1.1. Suck Central Pattern Generator

The mammalian suck is the earliest-appearing somatic motor rhythm and is primarily controlled by a neural network known as the suck central pattern generator (sCPG). Suck appears in utero between 15 and 18 of weeks gestational age (GA) and the nonnutritive suck (NNS) is remarkably stable and well patterned by 32 weeks postmenstrual age (PMA) among healthy preterm infants [1]. The presence of a coordinated NNS is a good index of sucking skills, but not necessarily of an infant’s readiness to orally feed [2]. Coordinated nutritive suck-swallow-breathe (bottle feeding) is usually not attained until 34 weeks PMA [24].

The sCPG consists of bilateral, linked internuncial circuits within the brainstem pontine and medullary reticular formation [57]. Based on animal models, the minimal circuitries for ororhythmic activity reside between the trigeminal motor nucleus and the facial nucleus in the brainstem [7] and are situated to function as premotor inputs to lower motor neurons.

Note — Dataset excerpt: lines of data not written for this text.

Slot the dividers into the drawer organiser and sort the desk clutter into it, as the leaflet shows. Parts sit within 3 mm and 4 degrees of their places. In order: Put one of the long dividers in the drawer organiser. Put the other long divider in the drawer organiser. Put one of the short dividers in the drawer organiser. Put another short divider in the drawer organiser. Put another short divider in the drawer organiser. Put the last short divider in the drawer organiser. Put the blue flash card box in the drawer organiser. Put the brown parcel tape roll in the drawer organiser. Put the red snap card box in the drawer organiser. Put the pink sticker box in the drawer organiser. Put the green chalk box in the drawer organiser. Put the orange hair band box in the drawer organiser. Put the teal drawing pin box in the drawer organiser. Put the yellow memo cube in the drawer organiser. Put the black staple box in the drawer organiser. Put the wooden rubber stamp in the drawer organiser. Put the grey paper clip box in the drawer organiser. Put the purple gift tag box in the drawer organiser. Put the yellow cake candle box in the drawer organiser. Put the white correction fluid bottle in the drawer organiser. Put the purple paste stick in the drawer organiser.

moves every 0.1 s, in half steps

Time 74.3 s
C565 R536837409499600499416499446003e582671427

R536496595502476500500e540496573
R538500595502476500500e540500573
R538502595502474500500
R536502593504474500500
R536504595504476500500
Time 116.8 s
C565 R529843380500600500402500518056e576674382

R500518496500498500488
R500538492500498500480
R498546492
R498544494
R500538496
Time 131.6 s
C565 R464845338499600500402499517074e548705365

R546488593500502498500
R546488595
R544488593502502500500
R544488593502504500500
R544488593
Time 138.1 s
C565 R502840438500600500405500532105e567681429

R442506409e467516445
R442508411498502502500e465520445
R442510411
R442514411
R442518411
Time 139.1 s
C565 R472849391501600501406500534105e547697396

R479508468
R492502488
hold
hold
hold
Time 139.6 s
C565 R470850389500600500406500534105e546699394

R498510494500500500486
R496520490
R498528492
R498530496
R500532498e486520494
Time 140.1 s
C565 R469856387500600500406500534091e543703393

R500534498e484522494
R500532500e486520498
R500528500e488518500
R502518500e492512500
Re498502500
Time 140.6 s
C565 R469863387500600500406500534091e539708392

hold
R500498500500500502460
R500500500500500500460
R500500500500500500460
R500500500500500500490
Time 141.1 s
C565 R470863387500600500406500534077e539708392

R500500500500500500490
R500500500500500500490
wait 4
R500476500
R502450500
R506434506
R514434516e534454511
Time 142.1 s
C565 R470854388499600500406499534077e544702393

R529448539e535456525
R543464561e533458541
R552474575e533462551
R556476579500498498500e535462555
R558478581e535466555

The sCPG is modulated by multiple inputs, including descending pathways from sensorimotor cortex and reciprocal connections with the cerebellum [8, 9], which serve to modulate ororhythmic activity. Thus, it is important to assist human infants to regulate their behavioral “state” through careful posturing and orientation during clinical testing as this will affect the nature of descending inputs to the sCPG. The sCPG can also be modified by sensory input arising from oral mechanoreceptors that encode the consequences of oral movements and external stimulation (e.g., breast, pacifier or bottle nipple, and touch) along central pathways of the trigeminal system. Suck entrainment has been demonstrated in term infants through 6 months of age using a patterned orocutaneous stimulus delivered to perioral and intraoral tissues [10]. Entrainment is defined as the phase locking of centrally generated suck motor patterns to an applied external stimulus, and represents a powerful method of achieving neural synchrony among sensorimotor pathways. Therefore, it is not surprising that stimulation of the lips and tongue is common method used to evoke sucking behaviors [1113].

A precursor ororhythmic sensorimotor behavior involving a reduced set of orofacial muscle systems, nonnutritive suck (NNS) is typically observed in preterm infants between 28 and 33 of weeks gestation. The NNS is defined as a repetitive mouthing activity on a pacifier or a nipple without expelling any liquid stimulus [14, 15] and is thought to be regulated in part by a bilateral brainstem neural circuit known as the suck central pattern generator (sCPG) [5, 7, 16]. Wolff [15] described the NNS as changing across segments such that the first and second segments were faster than the third. Animal models suggest that the sCPG is sensitive to sensory input, modified by experience, and modulated by descending inputs from somatosensory cortex and reciprocal connections with the cerebellum. Sensitivity to punctate, low-amplitude high-velocity orocutaneous input to accelerate the development of NNS has recently been demonstrated in human preterm [1719] and term infants [10].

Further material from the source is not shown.